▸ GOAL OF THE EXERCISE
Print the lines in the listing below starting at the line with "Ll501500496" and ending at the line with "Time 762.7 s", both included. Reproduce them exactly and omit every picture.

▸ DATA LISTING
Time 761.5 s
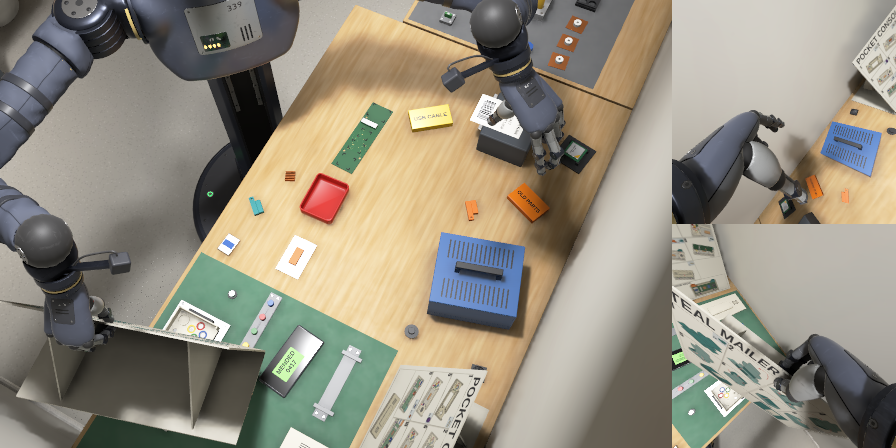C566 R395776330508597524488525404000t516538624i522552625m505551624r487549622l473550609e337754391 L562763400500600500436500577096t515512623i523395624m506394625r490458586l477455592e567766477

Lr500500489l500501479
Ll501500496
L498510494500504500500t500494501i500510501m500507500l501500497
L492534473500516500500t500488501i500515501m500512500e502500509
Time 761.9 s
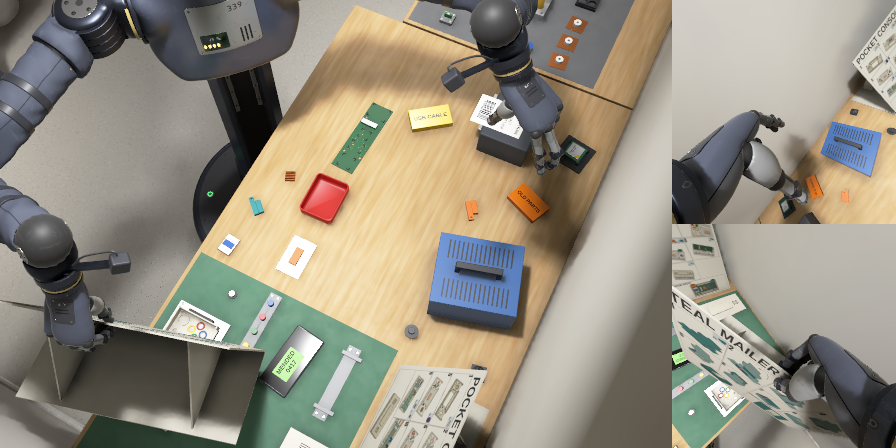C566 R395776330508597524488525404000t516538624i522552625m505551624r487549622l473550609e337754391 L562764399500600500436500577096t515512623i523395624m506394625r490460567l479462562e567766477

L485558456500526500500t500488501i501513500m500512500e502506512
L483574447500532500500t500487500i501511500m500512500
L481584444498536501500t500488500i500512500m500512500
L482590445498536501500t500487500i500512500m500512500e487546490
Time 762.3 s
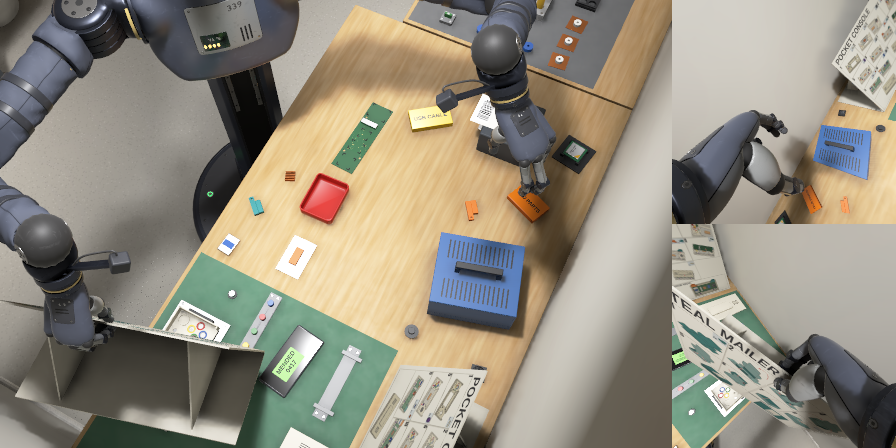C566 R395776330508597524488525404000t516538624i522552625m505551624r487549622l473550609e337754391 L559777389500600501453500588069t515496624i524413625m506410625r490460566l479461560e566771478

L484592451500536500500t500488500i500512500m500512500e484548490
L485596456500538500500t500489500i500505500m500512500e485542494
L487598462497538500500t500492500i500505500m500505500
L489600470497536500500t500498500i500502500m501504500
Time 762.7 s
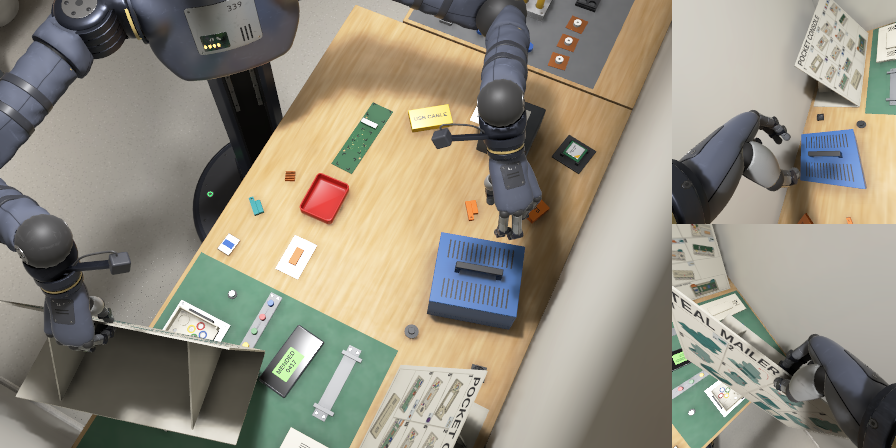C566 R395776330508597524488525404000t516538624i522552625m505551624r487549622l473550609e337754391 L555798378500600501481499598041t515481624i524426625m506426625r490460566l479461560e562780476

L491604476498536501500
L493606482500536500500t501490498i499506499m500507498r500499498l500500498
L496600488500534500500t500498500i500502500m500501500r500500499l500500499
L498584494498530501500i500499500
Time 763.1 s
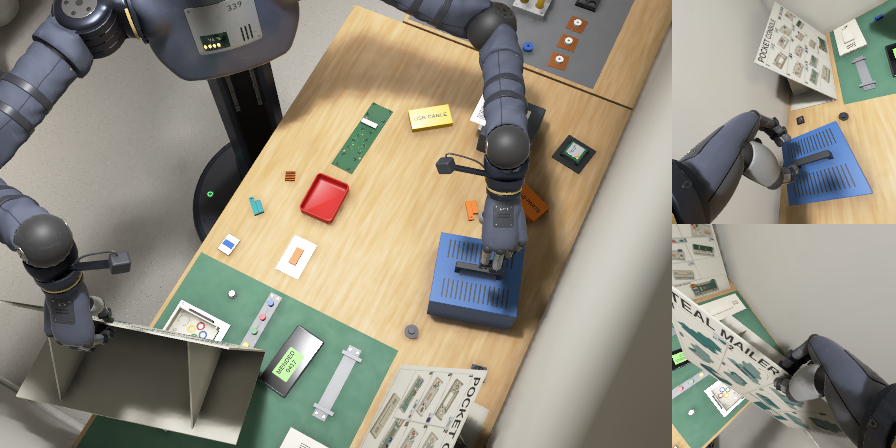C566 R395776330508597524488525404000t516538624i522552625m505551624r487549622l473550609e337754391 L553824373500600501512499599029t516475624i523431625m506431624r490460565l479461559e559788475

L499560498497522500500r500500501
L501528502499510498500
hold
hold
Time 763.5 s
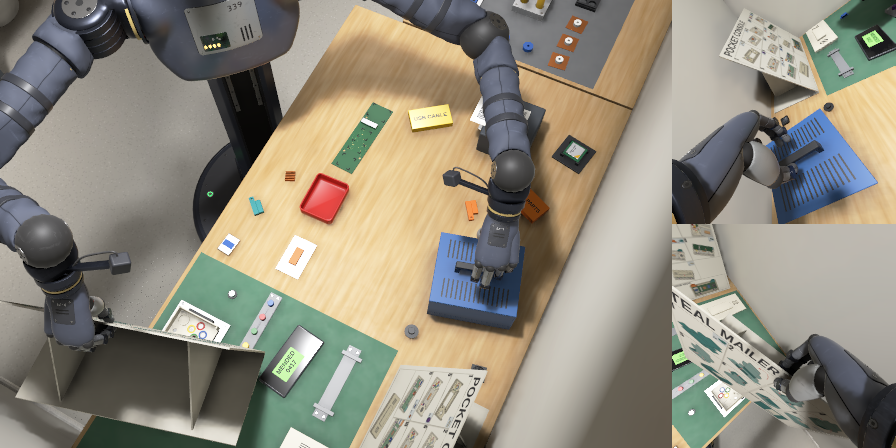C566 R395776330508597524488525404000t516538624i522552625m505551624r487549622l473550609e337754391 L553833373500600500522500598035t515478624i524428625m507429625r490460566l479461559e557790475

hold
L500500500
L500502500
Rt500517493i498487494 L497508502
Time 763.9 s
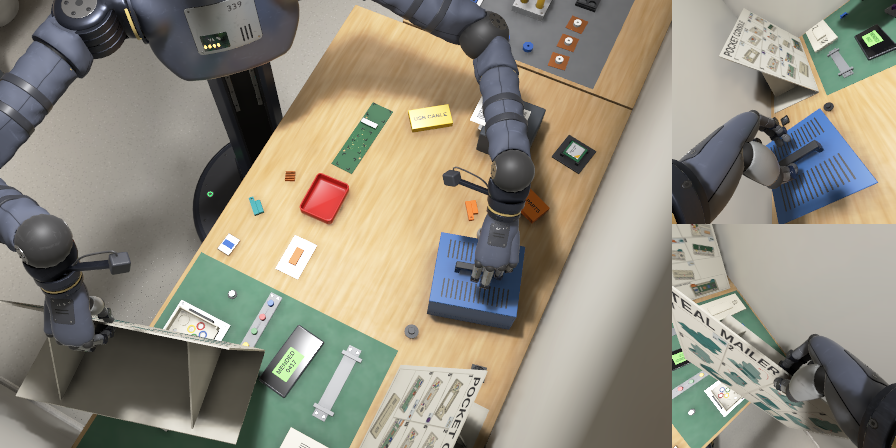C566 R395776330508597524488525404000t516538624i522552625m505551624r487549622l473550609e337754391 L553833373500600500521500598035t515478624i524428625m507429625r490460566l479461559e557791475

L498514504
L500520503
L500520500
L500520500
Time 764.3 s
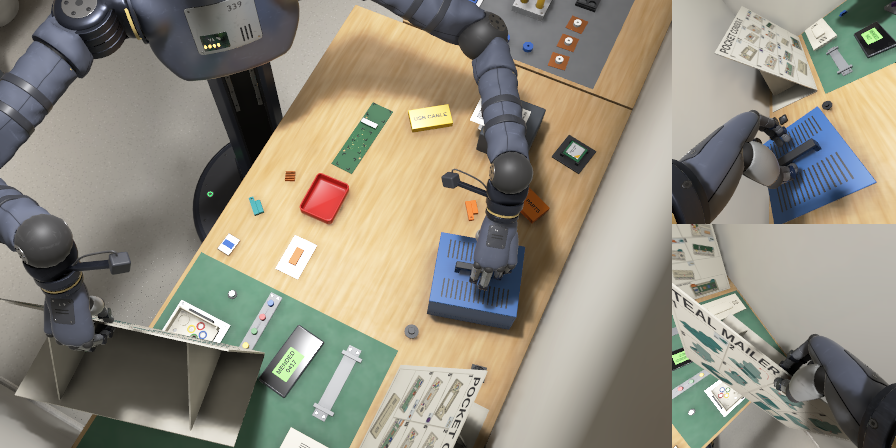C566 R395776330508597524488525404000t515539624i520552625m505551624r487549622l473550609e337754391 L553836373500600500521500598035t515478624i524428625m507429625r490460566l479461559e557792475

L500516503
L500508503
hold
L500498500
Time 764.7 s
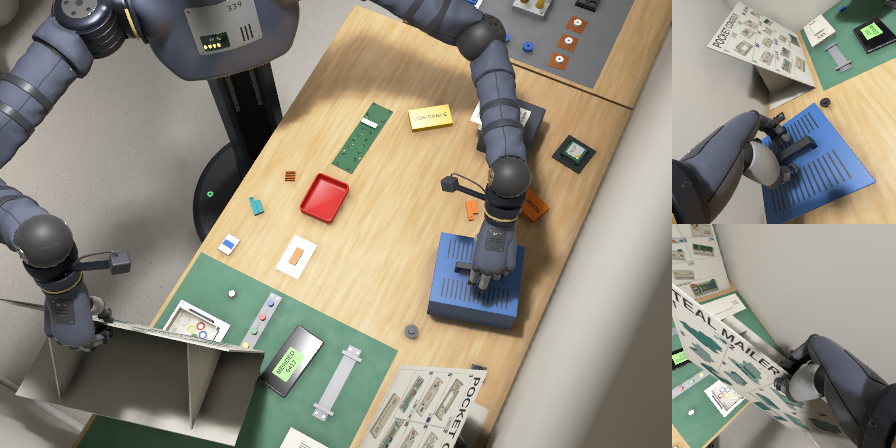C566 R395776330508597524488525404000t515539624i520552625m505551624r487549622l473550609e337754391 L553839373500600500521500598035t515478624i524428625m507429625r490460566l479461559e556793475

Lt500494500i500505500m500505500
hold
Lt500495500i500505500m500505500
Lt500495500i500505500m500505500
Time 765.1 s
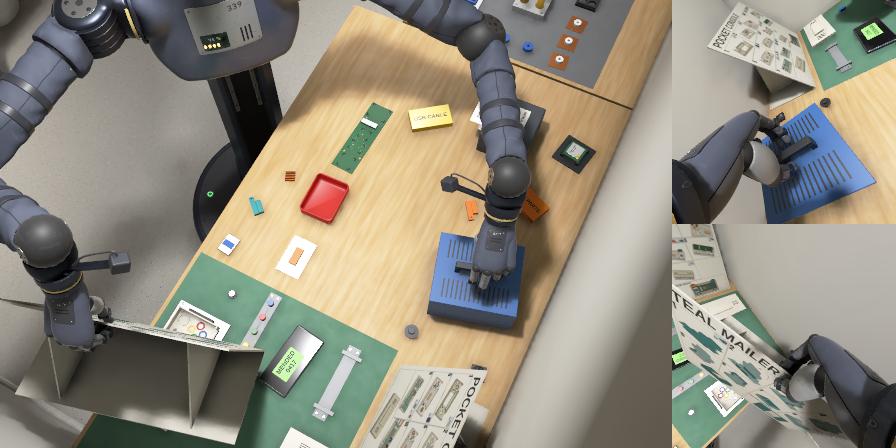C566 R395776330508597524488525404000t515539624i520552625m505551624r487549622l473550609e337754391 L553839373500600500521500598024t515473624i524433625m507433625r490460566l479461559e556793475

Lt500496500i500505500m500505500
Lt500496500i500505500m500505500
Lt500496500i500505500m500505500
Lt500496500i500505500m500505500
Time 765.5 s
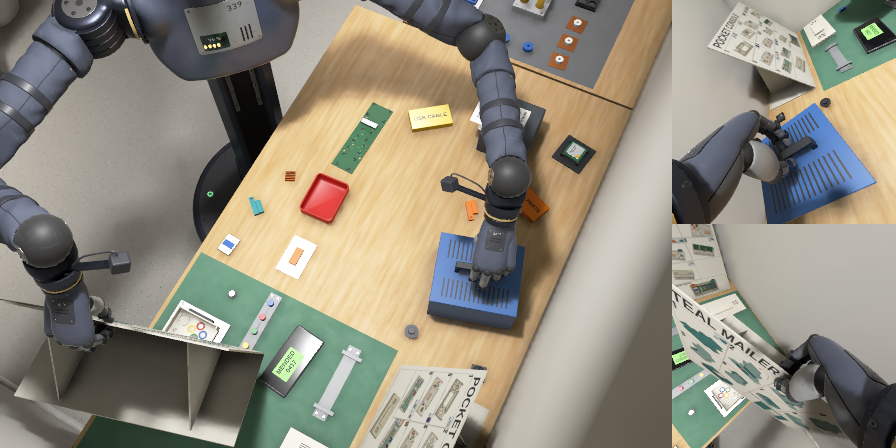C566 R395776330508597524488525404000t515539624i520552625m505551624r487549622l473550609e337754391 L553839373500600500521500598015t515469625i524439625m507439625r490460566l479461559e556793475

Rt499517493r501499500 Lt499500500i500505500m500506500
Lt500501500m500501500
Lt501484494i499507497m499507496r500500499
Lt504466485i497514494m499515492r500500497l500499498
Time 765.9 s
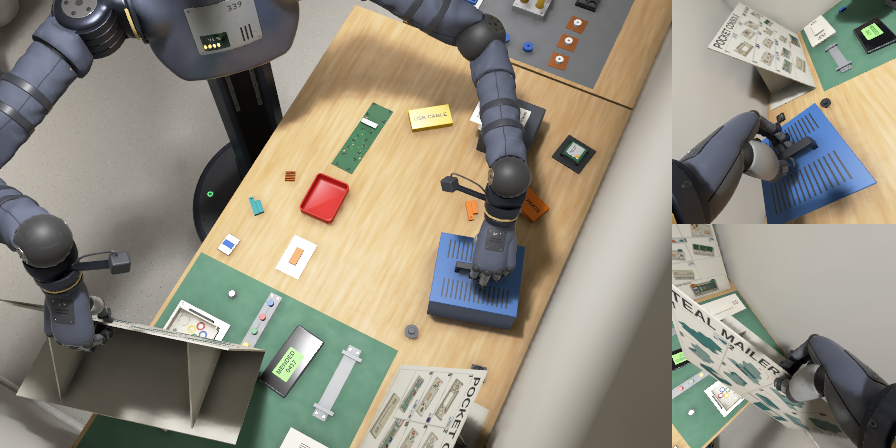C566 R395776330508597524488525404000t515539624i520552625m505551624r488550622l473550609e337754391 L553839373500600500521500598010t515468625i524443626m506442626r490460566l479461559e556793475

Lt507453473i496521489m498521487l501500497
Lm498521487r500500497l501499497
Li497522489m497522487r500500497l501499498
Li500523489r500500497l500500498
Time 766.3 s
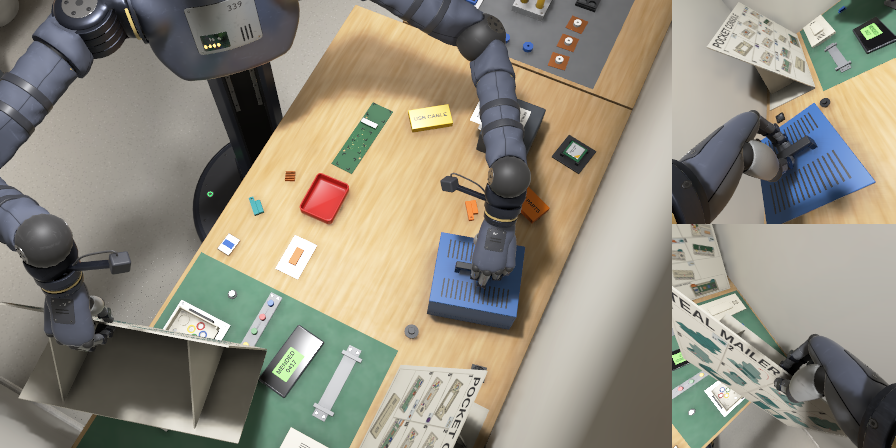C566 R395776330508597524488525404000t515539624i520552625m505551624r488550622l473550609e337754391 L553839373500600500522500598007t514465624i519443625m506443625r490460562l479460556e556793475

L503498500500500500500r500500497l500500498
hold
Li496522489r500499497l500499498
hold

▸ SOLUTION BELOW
Ll501500496
L498510494500504500500t500494501i500510501m500507500l501500497
L492534473500516500500t500488501i500515501m500512500e502500509
Time 761.9 s
C566 R395776330508597524488525404000t516538624i522552625m505551624r487549622l473550609e337754391 L562764399500600500436500577096t515512623i523395624m506394625r490460567l479462562e567766477

L485558456500526500500t500488501i501513500m500512500e502506512
L483574447500532500500t500487500i501511500m500512500
L481584444498536501500t500488500i500512500m500512500
L482590445498536501500t500487500i500512500m500512500e487546490
Time 762.3 s
C566 R395776330508597524488525404000t516538624i522552625m505551624r487549622l473550609e337754391 L559777389500600501453500588069t515496624i524413625m506410625r490460566l479461560e566771478

L484592451500536500500t500488500i500512500m500512500e484548490
L485596456500538500500t500489500i500505500m500512500e485542494
L487598462497538500500t500492500i500505500m500505500
L489600470497536500500t500498500i500502500m501504500
Time 762.7 s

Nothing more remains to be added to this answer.